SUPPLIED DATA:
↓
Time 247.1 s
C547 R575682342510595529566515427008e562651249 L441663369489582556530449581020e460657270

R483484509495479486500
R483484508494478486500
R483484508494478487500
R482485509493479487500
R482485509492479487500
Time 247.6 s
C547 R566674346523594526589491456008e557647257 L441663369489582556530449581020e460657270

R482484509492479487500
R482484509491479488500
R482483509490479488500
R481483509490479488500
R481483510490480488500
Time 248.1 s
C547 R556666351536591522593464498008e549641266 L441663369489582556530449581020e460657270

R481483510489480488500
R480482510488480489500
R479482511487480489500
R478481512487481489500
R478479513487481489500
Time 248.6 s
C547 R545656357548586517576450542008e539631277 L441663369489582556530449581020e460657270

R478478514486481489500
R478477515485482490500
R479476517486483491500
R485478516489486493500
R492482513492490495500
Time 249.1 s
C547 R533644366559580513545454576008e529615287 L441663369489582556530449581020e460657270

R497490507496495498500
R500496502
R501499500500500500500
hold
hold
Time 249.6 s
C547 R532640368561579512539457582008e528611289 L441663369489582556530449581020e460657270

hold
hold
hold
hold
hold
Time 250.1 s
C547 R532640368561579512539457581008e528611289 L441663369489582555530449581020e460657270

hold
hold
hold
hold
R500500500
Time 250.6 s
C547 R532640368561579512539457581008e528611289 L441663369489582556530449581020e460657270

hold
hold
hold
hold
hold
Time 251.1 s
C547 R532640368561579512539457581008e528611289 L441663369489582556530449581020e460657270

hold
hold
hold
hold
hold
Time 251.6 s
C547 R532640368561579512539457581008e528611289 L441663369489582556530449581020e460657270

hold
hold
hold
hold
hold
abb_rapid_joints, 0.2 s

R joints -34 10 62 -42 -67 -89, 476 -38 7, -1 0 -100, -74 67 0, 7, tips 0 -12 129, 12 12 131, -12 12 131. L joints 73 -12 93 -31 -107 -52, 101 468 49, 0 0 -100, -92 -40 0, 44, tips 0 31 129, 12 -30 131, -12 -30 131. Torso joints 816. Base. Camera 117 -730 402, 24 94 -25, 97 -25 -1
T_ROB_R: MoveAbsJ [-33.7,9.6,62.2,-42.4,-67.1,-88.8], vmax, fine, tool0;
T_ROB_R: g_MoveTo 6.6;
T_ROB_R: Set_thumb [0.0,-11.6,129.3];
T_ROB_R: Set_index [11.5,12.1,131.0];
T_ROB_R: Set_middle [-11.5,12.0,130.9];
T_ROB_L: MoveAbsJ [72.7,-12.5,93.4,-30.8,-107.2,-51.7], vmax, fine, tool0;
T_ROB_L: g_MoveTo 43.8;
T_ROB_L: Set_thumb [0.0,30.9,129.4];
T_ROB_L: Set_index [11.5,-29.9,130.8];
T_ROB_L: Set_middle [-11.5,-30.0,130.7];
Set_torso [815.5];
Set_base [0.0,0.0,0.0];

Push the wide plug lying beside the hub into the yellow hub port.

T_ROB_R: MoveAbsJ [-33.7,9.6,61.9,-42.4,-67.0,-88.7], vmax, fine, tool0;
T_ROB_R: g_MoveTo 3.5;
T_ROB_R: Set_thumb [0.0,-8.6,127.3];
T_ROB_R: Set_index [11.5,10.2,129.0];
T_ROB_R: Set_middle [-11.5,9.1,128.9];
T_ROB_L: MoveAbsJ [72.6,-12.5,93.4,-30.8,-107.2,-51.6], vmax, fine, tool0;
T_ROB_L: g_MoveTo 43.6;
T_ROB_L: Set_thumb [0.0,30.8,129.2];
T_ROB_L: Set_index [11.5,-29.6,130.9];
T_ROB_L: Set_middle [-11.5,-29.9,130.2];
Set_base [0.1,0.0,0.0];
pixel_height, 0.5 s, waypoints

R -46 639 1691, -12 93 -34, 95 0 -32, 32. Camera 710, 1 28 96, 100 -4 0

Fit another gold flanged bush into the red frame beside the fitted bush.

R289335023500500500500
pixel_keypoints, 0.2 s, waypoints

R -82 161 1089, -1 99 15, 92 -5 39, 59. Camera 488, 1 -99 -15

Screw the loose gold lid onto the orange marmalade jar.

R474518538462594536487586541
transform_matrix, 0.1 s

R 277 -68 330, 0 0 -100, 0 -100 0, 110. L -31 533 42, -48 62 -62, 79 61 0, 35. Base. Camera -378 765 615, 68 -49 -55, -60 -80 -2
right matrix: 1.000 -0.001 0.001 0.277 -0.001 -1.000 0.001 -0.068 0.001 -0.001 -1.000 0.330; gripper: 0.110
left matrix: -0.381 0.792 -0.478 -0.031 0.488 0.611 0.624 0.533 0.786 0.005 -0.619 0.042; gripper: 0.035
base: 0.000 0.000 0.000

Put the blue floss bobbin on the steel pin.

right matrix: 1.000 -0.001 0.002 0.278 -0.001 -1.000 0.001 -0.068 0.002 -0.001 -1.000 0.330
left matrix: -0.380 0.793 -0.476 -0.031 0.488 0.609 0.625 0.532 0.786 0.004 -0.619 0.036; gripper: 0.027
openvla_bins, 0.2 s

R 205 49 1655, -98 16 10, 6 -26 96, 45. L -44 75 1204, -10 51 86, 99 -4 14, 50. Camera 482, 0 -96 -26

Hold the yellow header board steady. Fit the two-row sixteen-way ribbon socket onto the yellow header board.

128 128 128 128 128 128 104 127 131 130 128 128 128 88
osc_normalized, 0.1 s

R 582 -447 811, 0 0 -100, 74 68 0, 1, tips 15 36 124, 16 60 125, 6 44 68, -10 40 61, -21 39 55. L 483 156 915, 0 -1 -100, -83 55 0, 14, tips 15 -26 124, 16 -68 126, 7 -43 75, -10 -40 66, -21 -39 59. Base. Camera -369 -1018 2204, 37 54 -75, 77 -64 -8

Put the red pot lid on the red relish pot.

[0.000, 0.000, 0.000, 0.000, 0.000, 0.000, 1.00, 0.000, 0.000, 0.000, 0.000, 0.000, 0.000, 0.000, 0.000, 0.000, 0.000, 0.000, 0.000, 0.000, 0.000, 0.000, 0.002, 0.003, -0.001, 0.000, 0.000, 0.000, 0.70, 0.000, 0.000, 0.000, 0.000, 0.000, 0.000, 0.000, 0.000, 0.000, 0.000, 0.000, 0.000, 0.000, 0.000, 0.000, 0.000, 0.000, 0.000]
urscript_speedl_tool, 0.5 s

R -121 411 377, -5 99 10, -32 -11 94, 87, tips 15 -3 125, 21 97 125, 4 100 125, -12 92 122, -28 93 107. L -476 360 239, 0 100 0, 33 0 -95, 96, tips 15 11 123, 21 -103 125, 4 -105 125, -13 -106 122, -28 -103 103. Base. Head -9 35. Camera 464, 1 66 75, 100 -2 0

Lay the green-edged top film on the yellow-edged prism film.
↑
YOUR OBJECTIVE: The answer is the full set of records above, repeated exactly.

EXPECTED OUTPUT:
Time 247.1 s
C547 R575682342510595529566515427008e562651249 L441663369489582556530449581020e460657270

R483484509495479486500
R483484508494478486500
R483484508494478487500
R482485509493479487500
R482485509492479487500
Time 247.6 s
C547 R566674346523594526589491456008e557647257 L441663369489582556530449581020e460657270

R482484509492479487500
R482484509491479488500
R482483509490479488500
R481483509490479488500
R481483510490480488500
Time 248.1 s
C547 R556666351536591522593464498008e549641266 L441663369489582556530449581020e460657270

R481483510489480488500
R480482510488480489500
R479482511487480489500
R478481512487481489500
R478479513487481489500
Time 248.6 s
C547 R545656357548586517576450542008e539631277 L441663369489582556530449581020e460657270

R478478514486481489500
R478477515485482490500
R479476517486483491500
R485478516489486493500
R492482513492490495500
Time 249.1 s
C547 R533644366559580513545454576008e529615287 L441663369489582556530449581020e460657270

R497490507496495498500
R500496502
R501499500500500500500
hold
hold
Time 249.6 s
C547 R532640368561579512539457582008e528611289 L441663369489582556530449581020e460657270

hold
hold
hold
hold
hold
Time 250.1 s
C547 R532640368561579512539457581008e528611289 L441663369489582555530449581020e460657270

hold
hold
hold
hold
R500500500
Time 250.6 s
C547 R532640368561579512539457581008e528611289 L441663369489582556530449581020e460657270

hold
hold
hold
hold
hold
Time 251.1 s
C547 R532640368561579512539457581008e528611289 L441663369489582556530449581020e460657270

hold
hold
hold
hold
hold
Time 251.6 s
C547 R532640368561579512539457581008e528611289 L441663369489582556530449581020e460657270

hold
hold
hold
hold
hold
abb_rapid_joints, 0.2 s

R joints -34 10 62 -42 -67 -89, 476 -38 7, -1 0 -100, -74 67 0, 7, tips 0 -12 129, 12 12 131, -12 12 131. L joints 73 -12 93 -31 -107 -52, 101 468 49, 0 0 -100, -92 -40 0, 44, tips 0 31 129, 12 -30 131, -12 -30 131. Torso joints 816. Base. Camera 117 -730 402, 24 94 -25, 97 -25 -1
T_ROB_R: MoveAbsJ [-33.7,9.6,62.2,-42.4,-67.1,-88.8], vmax, fine, tool0;
T_ROB_R: g_MoveTo 6.6;
T_ROB_R: Set_thumb [0.0,-11.6,129.3];
T_ROB_R: Set_index [11.5,12.1,131.0];
T_ROB_R: Set_middle [-11.5,12.0,130.9];
T_ROB_L: MoveAbsJ [72.7,-12.5,93.4,-30.8,-107.2,-51.7], vmax, fine, tool0;
T_ROB_L: g_MoveTo 43.8;
T_ROB_L: Set_thumb [0.0,30.9,129.4];
T_ROB_L: Set_index [11.5,-29.9,130.8];
T_ROB_L: Set_middle [-11.5,-30.0,130.7];
Set_torso [815.5];
Set_base [0.0,0.0,0.0];

Push the wide plug lying beside the hub into the yellow hub port.

T_ROB_R: MoveAbsJ [-33.7,9.6,61.9,-42.4,-67.0,-88.7], vmax, fine, tool0;
T_ROB_R: g_MoveTo 3.5;
T_ROB_R: Set_thumb [0.0,-8.6,127.3];
T_ROB_R: Set_index [11.5,10.2,129.0];
T_ROB_R: Set_middle [-11.5,9.1,128.9];
T_ROB_L: MoveAbsJ [72.6,-12.5,93.4,-30.8,-107.2,-51.6], vmax, fine, tool0;
T_ROB_L: g_MoveTo 43.6;
T_ROB_L: Set_thumb [0.0,30.8,129.2];
T_ROB_L: Set_index [11.5,-29.6,130.9];
T_ROB_L: Set_middle [-11.5,-29.9,130.2];
Set_base [0.1,0.0,0.0];
pixel_height, 0.5 s, waypoints

R -46 639 1691, -12 93 -34, 95 0 -32, 32. Camera 710, 1 28 96, 100 -4 0

Fit another gold flanged bush into the red frame beside the fitted bush.

R289335023500500500500
pixel_keypoints, 0.2 s, waypoints

R -82 161 1089, -1 99 15, 92 -5 39, 59. Camera 488, 1 -99 -15

Screw the loose gold lid onto the orange marmalade jar.

R474518538462594536487586541
transform_matrix, 0.1 s

R 277 -68 330, 0 0 -100, 0 -100 0, 110. L -31 533 42, -48 62 -62, 79 61 0, 35. Base. Camera -378 765 615, 68 -49 -55, -60 -80 -2
right matrix: 1.000 -0.001 0.001 0.277 -0.001 -1.000 0.001 -0.068 0.001 -0.001 -1.000 0.330; gripper: 0.110
left matrix: -0.381 0.792 -0.478 -0.031 0.488 0.611 0.624 0.533 0.786 0.005 -0.619 0.042; gripper: 0.035
base: 0.000 0.000 0.000

Put the blue floss bobbin on the steel pin.

right matrix: 1.000 -0.001 0.002 0.278 -0.001 -1.000 0.001 -0.068 0.002 -0.001 -1.000 0.330
left matrix: -0.380 0.793 -0.476 -0.031 0.488 0.609 0.625 0.532 0.786 0.004 -0.619 0.036; gripper: 0.027
openvla_bins, 0.2 s

R 205 49 1655, -98 16 10, 6 -26 96, 45. L -44 75 1204, -10 51 86, 99 -4 14, 50. Camera 482, 0 -96 -26

Hold the yellow header board steady. Fit the two-row sixteen-way ribbon socket onto the yellow header board.

128 128 128 128 128 128 104 127 131 130 128 128 128 88
osc_normalized, 0.1 s

R 582 -447 811, 0 0 -100, 74 68 0, 1, tips 15 36 124, 16 60 125, 6 44 68, -10 40 61, -21 39 55. L 483 156 915, 0 -1 -100, -83 55 0, 14, tips 15 -26 124, 16 -68 126, 7 -43 75, -10 -40 66, -21 -39 59. Base. Camera -369 -1018 2204, 37 54 -75, 77 -64 -8

Put the red pot lid on the red relish pot.

[0.000, 0.000, 0.000, 0.000, 0.000, 0.000, 1.00, 0.000, 0.000, 0.000, 0.000, 0.000, 0.000, 0.000, 0.000, 0.000, 0.000, 0.000, 0.000, 0.000, 0.000, 0.000, 0.002, 0.003, -0.001, 0.000, 0.000, 0.000, 0.70, 0.000, 0.000, 0.000, 0.000, 0.000, 0.000, 0.000, 0.000, 0.000, 0.000, 0.000, 0.000, 0.000, 0.000, 0.000, 0.000, 0.000, 0.000]
urscript_speedl_tool, 0.5 s

R -121 411 377, -5 99 10, -32 -11 94, 87, tips 15 -3 125, 21 97 125, 4 100 125, -12 92 122, -28 93 107. L -476 360 239, 0 100 0, 33 0 -95, 96, tips 15 11 123, 21 -103 125, 4 -105 125, -13 -106 122, -28 -103 103. Base. Head -9 35. Camera 464, 1 66 75, 100 -2 0

Lay the green-edged top film on the yellow-edged prism film.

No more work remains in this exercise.